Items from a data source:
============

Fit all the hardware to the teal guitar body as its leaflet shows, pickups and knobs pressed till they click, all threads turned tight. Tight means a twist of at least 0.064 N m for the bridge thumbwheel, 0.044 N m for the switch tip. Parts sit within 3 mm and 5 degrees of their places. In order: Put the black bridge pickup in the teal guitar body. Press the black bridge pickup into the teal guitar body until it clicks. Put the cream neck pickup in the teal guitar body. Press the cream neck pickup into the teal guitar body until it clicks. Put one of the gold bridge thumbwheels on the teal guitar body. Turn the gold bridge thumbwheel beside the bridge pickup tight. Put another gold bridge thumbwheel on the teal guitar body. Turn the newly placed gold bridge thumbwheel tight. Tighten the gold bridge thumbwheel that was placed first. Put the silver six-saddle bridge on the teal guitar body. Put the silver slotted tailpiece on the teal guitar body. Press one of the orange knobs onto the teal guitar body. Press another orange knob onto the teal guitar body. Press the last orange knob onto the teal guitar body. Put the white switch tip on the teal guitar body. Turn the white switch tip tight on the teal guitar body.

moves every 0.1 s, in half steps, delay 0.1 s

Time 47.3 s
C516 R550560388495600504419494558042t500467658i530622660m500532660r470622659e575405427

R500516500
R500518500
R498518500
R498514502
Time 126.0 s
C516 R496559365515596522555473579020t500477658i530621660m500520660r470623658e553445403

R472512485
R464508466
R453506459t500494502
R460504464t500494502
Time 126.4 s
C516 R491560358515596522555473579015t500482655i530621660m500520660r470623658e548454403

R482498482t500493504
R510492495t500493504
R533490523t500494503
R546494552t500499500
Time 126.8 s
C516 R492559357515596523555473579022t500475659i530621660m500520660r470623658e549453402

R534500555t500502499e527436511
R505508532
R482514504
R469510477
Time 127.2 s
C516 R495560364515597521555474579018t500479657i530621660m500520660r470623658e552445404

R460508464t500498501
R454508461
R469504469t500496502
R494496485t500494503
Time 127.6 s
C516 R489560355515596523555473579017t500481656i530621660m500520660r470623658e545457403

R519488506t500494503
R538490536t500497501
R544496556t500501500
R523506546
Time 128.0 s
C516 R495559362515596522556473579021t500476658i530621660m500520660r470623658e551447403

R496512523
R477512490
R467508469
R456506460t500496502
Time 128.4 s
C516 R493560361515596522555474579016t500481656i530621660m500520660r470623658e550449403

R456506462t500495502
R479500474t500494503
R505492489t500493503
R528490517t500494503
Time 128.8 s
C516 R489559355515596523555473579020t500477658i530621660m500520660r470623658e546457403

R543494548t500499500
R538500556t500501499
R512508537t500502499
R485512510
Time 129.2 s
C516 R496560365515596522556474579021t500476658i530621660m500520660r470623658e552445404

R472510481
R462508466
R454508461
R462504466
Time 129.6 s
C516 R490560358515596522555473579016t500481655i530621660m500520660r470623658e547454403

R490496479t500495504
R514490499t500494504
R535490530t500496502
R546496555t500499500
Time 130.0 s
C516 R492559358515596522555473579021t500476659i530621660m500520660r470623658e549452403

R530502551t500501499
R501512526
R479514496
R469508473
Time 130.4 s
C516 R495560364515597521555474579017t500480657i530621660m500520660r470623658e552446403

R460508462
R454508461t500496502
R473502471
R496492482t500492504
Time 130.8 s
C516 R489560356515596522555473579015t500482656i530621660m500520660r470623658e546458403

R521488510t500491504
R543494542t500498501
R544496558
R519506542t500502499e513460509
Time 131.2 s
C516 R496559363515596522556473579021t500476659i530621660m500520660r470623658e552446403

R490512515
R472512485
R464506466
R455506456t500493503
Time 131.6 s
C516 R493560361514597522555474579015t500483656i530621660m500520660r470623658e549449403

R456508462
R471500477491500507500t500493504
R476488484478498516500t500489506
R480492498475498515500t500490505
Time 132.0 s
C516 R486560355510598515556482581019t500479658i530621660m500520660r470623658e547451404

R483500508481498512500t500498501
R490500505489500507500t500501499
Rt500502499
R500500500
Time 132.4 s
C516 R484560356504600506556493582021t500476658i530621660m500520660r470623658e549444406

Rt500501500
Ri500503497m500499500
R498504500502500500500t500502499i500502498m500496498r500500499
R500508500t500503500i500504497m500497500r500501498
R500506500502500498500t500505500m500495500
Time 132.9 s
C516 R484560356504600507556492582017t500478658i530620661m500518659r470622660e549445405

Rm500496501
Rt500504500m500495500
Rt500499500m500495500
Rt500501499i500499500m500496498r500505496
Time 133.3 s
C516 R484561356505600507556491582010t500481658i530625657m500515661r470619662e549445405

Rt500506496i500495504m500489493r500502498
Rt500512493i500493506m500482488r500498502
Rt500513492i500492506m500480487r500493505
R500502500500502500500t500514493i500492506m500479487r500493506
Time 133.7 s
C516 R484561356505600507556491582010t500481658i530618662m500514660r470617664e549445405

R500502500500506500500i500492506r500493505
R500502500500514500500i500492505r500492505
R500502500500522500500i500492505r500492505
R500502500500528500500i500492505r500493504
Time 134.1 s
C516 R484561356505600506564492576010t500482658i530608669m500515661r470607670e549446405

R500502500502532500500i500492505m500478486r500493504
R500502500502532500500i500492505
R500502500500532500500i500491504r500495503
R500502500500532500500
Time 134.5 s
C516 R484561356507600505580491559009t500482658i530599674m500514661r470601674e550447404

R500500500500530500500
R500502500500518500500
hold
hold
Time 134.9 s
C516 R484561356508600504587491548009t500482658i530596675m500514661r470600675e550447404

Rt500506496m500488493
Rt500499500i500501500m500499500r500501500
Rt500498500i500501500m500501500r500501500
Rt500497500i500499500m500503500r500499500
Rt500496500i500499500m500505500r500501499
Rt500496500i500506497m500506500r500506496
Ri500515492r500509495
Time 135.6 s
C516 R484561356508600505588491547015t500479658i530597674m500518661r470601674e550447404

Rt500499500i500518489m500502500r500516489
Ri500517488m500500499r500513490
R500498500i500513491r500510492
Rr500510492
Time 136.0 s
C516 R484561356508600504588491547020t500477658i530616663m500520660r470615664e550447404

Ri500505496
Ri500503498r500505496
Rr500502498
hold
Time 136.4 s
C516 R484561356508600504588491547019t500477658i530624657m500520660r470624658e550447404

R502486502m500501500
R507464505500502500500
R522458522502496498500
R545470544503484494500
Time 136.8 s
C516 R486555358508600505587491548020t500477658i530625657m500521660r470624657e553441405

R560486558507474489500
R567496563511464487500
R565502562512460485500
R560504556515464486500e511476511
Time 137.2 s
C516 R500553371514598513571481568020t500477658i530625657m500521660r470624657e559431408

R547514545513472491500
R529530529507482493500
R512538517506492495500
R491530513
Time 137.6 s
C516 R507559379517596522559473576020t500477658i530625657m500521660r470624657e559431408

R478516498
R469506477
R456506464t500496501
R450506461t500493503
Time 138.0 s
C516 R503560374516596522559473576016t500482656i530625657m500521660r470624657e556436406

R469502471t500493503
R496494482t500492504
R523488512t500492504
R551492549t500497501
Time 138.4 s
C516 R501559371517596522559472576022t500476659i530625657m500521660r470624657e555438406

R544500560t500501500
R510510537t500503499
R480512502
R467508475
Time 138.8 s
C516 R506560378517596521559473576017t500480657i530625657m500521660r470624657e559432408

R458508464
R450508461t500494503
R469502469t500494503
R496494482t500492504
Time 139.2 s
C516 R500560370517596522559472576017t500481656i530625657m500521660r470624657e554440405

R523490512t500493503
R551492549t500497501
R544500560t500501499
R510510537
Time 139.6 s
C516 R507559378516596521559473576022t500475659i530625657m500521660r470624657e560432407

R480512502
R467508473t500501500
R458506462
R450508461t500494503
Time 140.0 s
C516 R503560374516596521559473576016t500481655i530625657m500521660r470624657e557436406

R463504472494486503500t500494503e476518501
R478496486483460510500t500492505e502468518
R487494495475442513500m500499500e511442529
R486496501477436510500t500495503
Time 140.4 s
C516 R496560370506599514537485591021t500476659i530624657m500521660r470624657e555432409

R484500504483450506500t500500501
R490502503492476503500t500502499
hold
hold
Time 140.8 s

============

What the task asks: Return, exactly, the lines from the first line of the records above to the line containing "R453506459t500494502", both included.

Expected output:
Fit all the hardware to the teal guitar body as its leaflet shows, pickups and knobs pressed till they click, all threads turned tight. Tight means a twist of at least 0.064 N m for the bridge thumbwheel, 0.044 N m for the switch tip. Parts sit within 3 mm and 5 degrees of their places. In order: Put the black bridge pickup in the teal guitar body. Press the black bridge pickup into the teal guitar body until it clicks. Put the cream neck pickup in the teal guitar body. Press the cream neck pickup into the teal guitar body until it clicks. Put one of the gold bridge thumbwheels on the teal guitar body. Turn the gold bridge thumbwheel beside the bridge pickup tight. Put another gold bridge thumbwheel on the teal guitar body. Turn the newly placed gold bridge thumbwheel tight. Tighten the gold bridge thumbwheel that was placed first. Put the silver six-saddle bridge on the teal guitar body. Put the silver slotted tailpiece on the teal guitar body. Press one of the orange knobs onto the teal guitar body. Press another orange knob onto the teal guitar body. Press the last orange knob onto the teal guitar body. Put the white switch tip on the teal guitar body. Turn the white switch tip tight on the teal guitar body.

moves every 0.1 s, in half steps, delay 0.1 s

Time 47.3 s
C516 R550560388495600504419494558042t500467658i530622660m500532660r470622659e575405427

R500516500
R500518500
R498518500
R498514502
Time 126.0 s
C516 R496559365515596522555473579020t500477658i530621660m500520660r470623658e553445403

R472512485
R464508466
R453506459t500494502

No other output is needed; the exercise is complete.